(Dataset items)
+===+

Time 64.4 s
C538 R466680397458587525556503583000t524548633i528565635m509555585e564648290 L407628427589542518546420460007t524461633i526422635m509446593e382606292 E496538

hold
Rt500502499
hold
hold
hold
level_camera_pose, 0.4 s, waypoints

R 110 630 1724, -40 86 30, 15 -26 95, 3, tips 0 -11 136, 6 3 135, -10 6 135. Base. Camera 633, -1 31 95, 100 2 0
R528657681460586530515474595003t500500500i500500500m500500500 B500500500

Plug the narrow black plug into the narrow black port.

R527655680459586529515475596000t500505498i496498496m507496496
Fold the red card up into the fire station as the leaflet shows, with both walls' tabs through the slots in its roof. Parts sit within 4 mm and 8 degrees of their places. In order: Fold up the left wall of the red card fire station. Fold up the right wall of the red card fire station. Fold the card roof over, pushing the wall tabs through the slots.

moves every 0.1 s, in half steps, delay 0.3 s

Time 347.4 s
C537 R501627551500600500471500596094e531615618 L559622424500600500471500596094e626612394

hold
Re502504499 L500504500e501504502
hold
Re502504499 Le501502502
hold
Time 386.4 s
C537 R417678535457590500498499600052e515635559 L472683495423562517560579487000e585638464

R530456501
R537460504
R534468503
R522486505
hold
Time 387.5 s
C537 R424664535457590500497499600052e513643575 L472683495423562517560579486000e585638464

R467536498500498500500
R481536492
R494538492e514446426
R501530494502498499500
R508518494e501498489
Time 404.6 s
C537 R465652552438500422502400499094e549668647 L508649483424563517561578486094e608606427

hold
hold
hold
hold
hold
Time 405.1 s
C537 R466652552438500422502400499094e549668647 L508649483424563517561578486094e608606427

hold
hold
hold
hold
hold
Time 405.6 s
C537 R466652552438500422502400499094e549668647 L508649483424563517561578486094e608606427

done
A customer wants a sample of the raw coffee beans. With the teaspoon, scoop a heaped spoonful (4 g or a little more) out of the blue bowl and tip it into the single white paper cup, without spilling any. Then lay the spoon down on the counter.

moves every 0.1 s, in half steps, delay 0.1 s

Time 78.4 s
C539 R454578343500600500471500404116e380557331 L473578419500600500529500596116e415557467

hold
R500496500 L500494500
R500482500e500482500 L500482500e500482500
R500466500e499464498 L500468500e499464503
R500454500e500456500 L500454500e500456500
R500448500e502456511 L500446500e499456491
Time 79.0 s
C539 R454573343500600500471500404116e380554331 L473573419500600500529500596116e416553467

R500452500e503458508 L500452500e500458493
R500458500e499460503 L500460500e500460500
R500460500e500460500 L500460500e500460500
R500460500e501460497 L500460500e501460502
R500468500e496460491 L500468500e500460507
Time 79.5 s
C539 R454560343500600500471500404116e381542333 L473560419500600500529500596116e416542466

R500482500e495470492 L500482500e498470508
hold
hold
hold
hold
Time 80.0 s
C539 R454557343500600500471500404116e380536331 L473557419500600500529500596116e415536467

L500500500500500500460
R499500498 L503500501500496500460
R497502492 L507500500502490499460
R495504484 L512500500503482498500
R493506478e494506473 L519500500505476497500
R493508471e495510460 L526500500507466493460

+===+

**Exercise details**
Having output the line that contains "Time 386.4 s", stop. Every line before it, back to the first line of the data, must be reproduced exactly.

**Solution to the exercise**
Time 64.4 s
C538 R466680397458587525556503583000t524548633i528565635m509555585e564648290 L407628427589542518546420460007t524461633i526422635m509446593e382606292 E496538

hold
Rt500502499
hold
hold
hold
level_camera_pose, 0.4 s, waypoints

R 110 630 1724, -40 86 30, 15 -26 95, 3, tips 0 -11 136, 6 3 135, -10 6 135. Base. Camera 633, -1 31 95, 100 2 0
R528657681460586530515474595003t500500500i500500500m500500500 B500500500

Plug the narrow black plug into the narrow black port.

R527655680459586529515475596000t500505498i496498496m507496496
Fold the red card up into the fire station as the leaflet shows, with both walls' tabs through the slots in its roof. Parts sit within 4 mm and 8 degrees of their places. In order: Fold up the left wall of the red card fire station. Fold up the right wall of the red card fire station. Fold the card roof over, pushing the wall tabs through the slots.

moves every 0.1 s, in half steps, delay 0.3 s

Time 347.4 s
C537 R501627551500600500471500596094e531615618 L559622424500600500471500596094e626612394

hold
Re502504499 L500504500e501504502
hold
Re502504499 Le501502502
hold
Time 386.4 s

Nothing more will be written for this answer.